Remark 2: The above algorithm is applicable for the 1D K-S chemotaxis model given by Eqs (2.1) and (2.2) with Neumann boundary conditions. In the numerical example, we also use the Dirichlet boundary conditions.

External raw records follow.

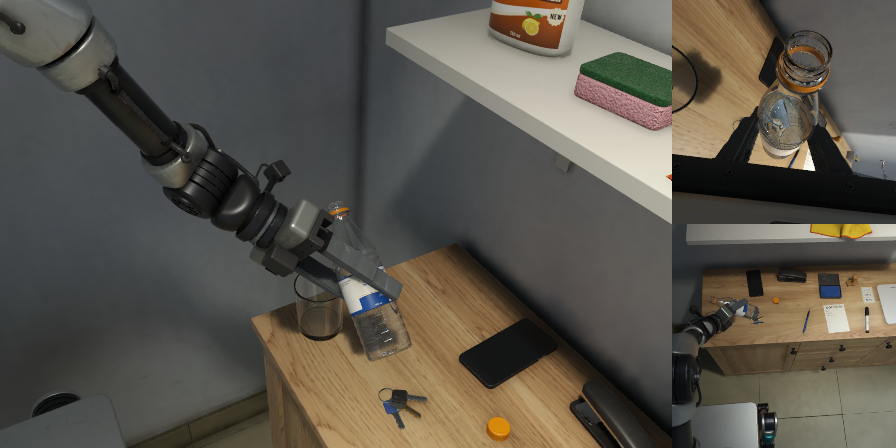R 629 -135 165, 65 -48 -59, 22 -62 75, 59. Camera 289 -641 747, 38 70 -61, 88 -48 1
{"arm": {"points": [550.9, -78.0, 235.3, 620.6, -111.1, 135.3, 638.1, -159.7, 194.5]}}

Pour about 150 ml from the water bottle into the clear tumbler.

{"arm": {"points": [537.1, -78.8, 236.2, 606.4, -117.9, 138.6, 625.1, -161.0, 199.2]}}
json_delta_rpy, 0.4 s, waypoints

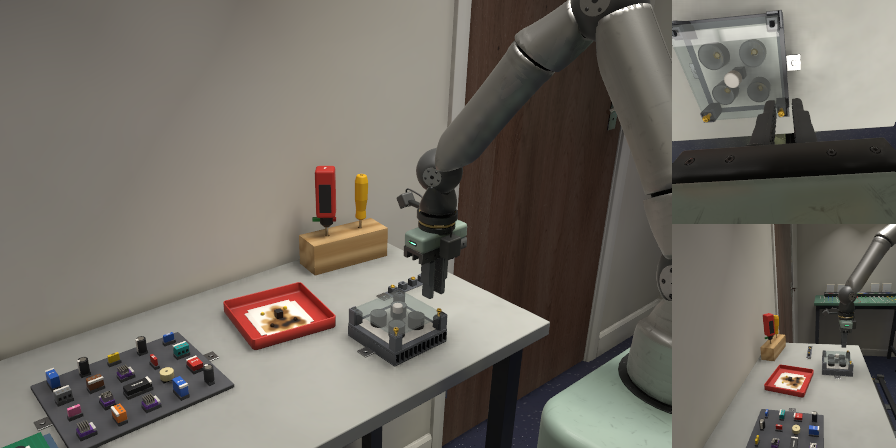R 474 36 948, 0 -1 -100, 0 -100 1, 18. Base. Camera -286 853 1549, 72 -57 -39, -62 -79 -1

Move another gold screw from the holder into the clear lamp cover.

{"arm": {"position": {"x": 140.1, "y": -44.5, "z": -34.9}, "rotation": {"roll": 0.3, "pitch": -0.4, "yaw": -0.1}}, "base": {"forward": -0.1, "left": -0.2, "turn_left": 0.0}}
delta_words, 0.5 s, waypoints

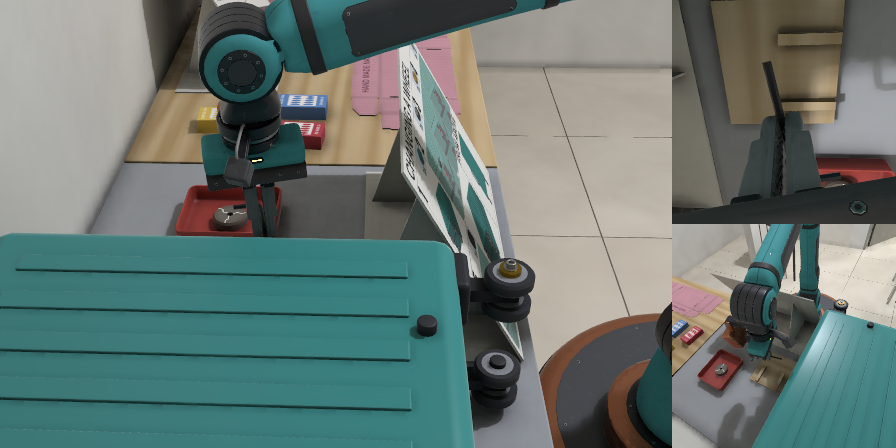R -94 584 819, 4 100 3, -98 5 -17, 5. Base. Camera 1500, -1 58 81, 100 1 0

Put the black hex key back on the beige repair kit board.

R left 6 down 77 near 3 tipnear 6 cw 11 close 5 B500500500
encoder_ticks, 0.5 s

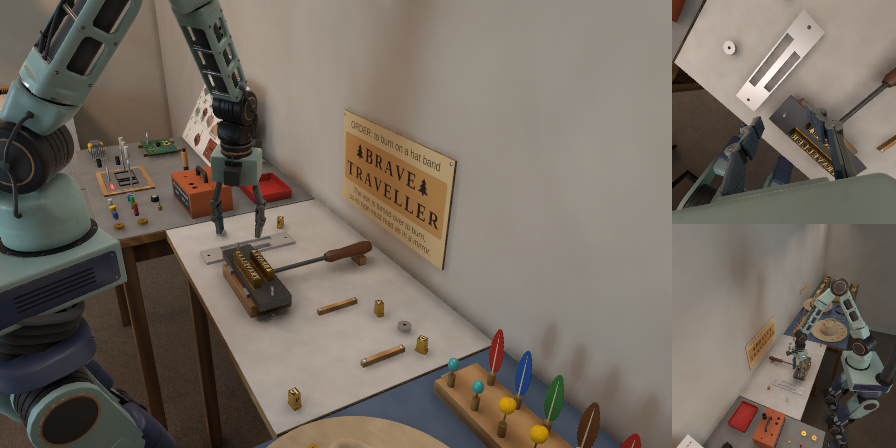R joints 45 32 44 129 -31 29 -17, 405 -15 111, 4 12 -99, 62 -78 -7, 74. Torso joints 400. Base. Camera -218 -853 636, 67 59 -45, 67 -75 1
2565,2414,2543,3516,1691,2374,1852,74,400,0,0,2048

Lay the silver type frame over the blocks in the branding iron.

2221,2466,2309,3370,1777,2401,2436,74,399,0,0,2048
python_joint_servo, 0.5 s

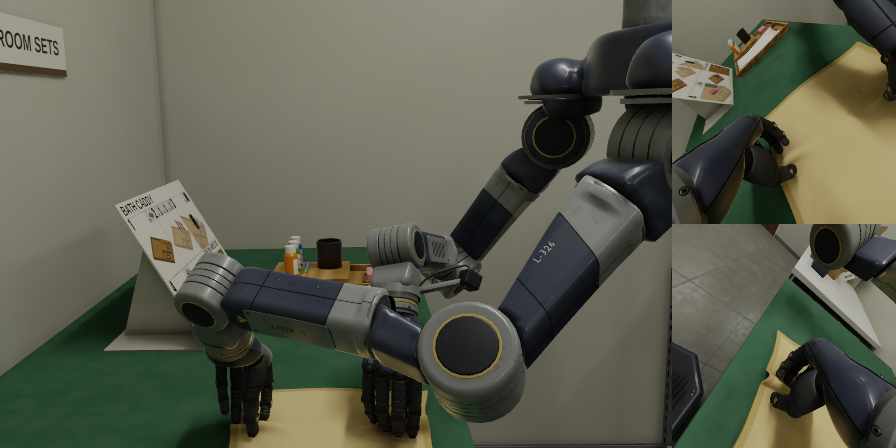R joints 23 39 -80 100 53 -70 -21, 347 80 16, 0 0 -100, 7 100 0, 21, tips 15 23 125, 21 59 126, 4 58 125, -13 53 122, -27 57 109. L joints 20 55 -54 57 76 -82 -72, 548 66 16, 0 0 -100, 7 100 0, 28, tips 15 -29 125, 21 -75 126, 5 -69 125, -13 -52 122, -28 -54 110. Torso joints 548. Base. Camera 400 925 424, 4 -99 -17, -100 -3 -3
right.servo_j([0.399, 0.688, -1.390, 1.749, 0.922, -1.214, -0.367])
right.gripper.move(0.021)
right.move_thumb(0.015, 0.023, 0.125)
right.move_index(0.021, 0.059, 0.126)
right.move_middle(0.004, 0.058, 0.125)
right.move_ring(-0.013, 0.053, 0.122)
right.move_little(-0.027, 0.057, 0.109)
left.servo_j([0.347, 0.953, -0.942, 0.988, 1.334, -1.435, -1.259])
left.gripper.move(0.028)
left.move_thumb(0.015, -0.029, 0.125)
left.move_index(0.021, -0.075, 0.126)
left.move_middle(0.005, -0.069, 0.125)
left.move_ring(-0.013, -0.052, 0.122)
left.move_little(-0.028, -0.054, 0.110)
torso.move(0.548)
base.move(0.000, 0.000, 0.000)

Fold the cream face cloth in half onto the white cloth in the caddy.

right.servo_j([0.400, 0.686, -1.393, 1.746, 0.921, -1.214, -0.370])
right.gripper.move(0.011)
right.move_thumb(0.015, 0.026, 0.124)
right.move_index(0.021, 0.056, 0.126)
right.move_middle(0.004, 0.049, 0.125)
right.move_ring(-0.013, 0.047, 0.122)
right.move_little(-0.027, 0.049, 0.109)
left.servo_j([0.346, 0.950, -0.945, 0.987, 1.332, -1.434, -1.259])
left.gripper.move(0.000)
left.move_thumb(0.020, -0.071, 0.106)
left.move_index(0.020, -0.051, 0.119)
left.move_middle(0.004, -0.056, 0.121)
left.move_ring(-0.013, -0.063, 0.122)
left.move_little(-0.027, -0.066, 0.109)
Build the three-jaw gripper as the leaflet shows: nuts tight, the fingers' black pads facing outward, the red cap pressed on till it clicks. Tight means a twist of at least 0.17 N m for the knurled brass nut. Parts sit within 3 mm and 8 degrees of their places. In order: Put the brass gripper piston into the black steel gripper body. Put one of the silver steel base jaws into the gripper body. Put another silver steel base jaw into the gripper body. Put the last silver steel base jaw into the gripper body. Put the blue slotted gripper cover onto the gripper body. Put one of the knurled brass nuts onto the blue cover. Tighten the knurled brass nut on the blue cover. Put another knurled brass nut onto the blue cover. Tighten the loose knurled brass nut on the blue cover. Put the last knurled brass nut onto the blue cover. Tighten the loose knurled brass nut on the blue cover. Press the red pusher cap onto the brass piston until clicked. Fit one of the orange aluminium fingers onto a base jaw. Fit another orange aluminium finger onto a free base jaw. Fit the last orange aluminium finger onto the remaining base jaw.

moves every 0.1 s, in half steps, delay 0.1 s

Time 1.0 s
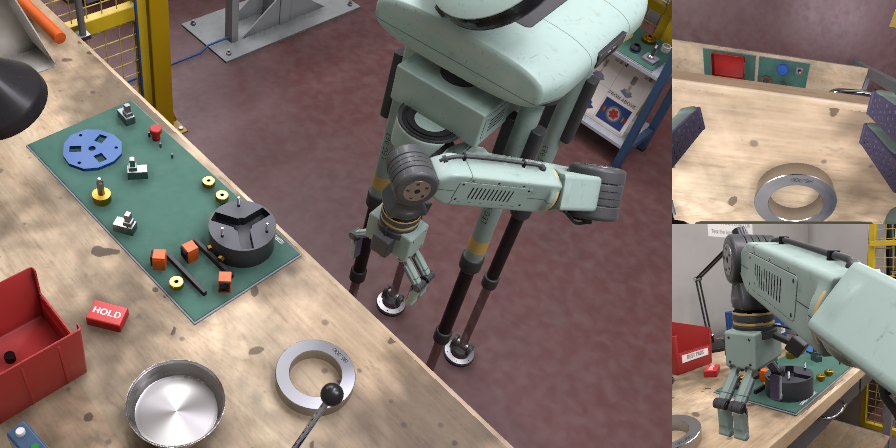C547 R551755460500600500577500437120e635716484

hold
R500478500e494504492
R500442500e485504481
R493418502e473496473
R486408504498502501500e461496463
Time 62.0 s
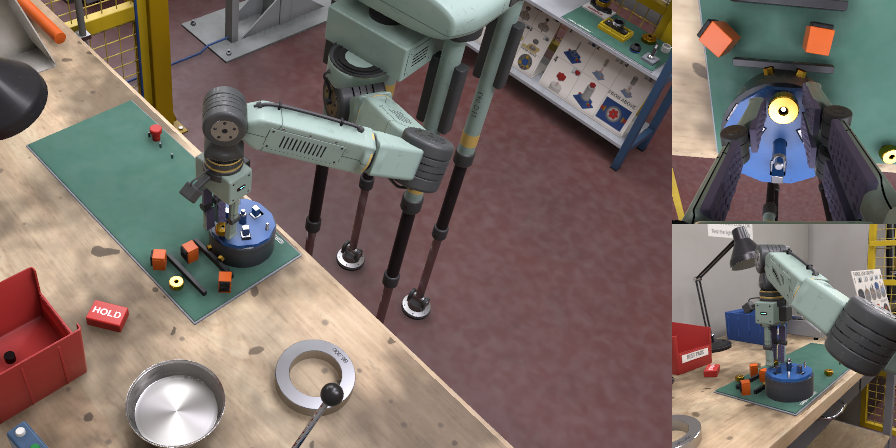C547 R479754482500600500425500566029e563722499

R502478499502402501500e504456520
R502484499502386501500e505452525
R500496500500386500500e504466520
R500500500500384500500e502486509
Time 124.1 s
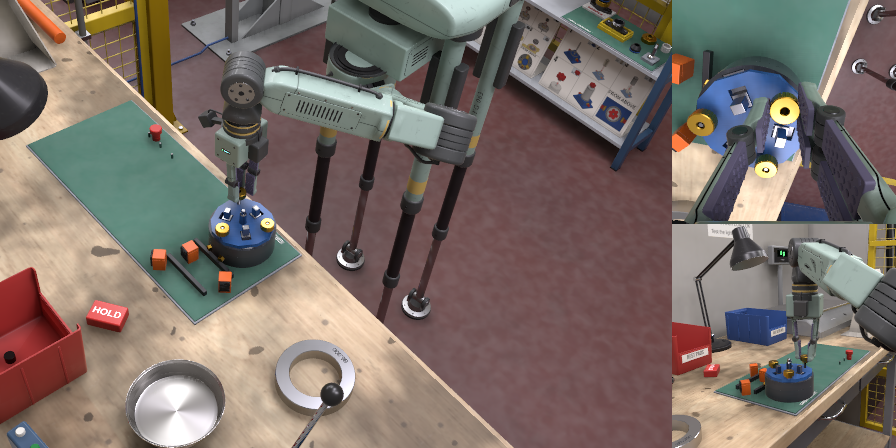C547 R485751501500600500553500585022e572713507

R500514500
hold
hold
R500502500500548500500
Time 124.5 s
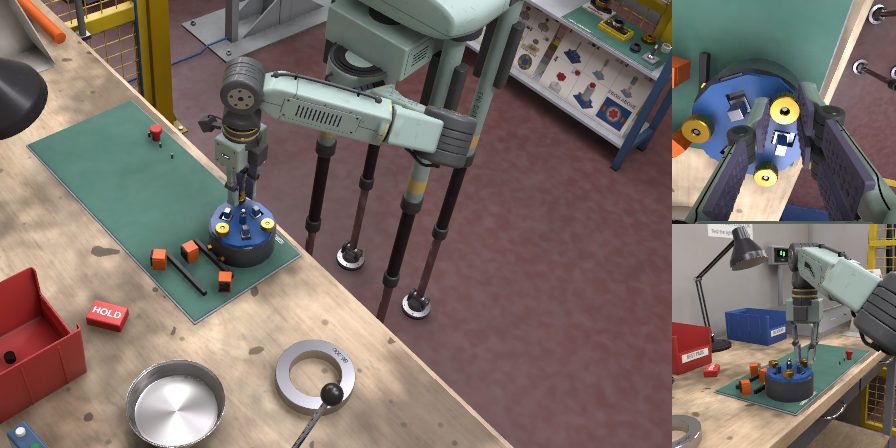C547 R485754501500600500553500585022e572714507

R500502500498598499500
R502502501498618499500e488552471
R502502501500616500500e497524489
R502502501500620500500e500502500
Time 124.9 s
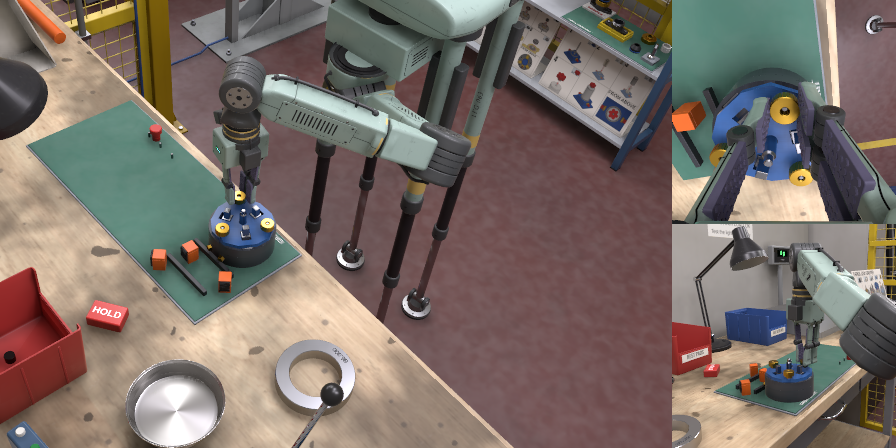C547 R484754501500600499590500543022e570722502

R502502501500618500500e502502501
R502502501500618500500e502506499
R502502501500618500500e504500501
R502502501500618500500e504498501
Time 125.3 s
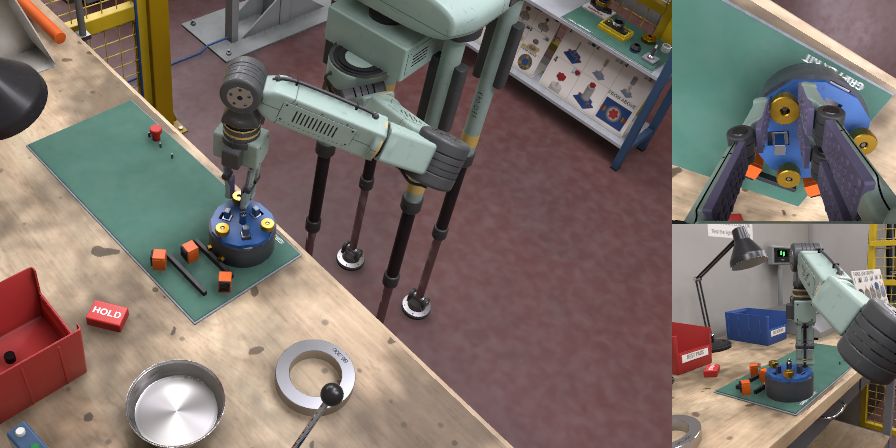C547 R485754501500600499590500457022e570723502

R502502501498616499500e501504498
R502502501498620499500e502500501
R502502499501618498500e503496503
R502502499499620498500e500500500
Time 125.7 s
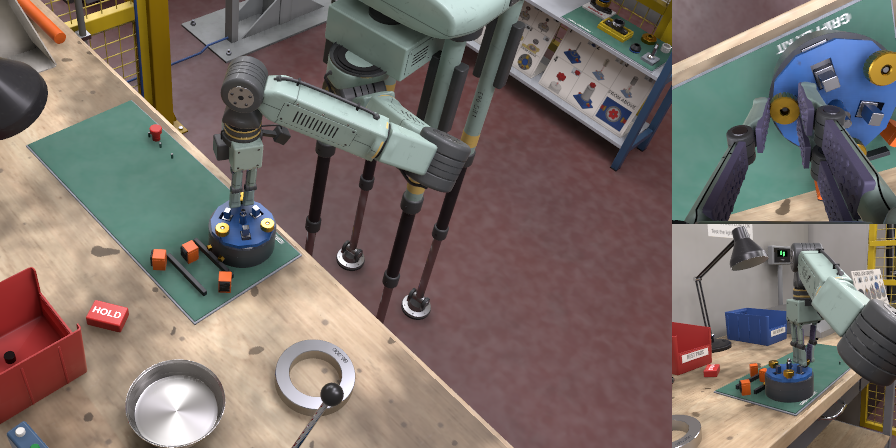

It needs to move to Step 2, where the values of $({\phi _x})_0^n$ , $({\phi _x})_M^n$ , $({\phi _{xx}})_0^n$ and $({\phi _{xx}})_M^n$ are computed by using Eqs (2.18)–(2.21); then, in Step 3, the values of ${\eta}_0^{n + 1}$ and ${\eta}_M^{n + 1}$ are directly computed by using Eq (2.5).

3. High-order finite difference scheme for 2D K-S model

Then, we consider the 2D K-S model of Eq (1.1) as follows:

$\begin{align} &{u_t} = D{(u)_x}{u_x} + D(u){u_{xx}} + D{(u)_y}{u_y} + D(u){u_{yy}} - \chi {u_x}{v_x}\\ &\; \; \; \; \; \; \; \; \; - \chi u{v_{xx}} - \chi {u_y}{v_y} - \chi u{v_{yy}} + f(u), \; \; \; \; \; \; \; \; \; \; \; \; \; \; \; (x, y, t)\in{\Omega _t}, \end{align}$

(3.1)

$\begin{align} &{v_t} = {p_1}{v_{xx}} + {p_1}{v_{yy}} + {p_2}{u_{xx}} + {p_2}{u_{yy}} + \alpha u - \beta v, \; \; \; \; (x, y, t)\in{\Omega _t}, \end{align}$

(3.2)

with the initial conditions

$\begin{align} u(x, y, 0) = {u_0}(x, y), \quad v(x, y, 0) = {v_0}(x, y), \; \; \; \; \; \; \; \; \; \; \; (x, y)\in\Omega, \end{align}$

(3.3)

and Neumann boundary conditions

$\begin{align} \nabla u \cdot \mathbf{n} = 0, \quad \nabla v \cdot \mathbf{n} = 0, \; \; \; \; \; \; \; \; \; \; \; \; \; \; \; \; \; \; \; \; \; \; \; (x, y) \in \partial \Omega, \quad t > 0, \end{align}$

(3.4)

or Dirichlet boundary conditions

$\begin{align} u(x, y, t) = \varphi (x, y, t), \quad v(x, y, t) = \psi (x, y, t), \; \; \; (x, y) \in \partial \Omega, \quad t > 0, \end{align}$

(3.5)

where $D(u)$ and $f(u)$ are similar to the 1D case.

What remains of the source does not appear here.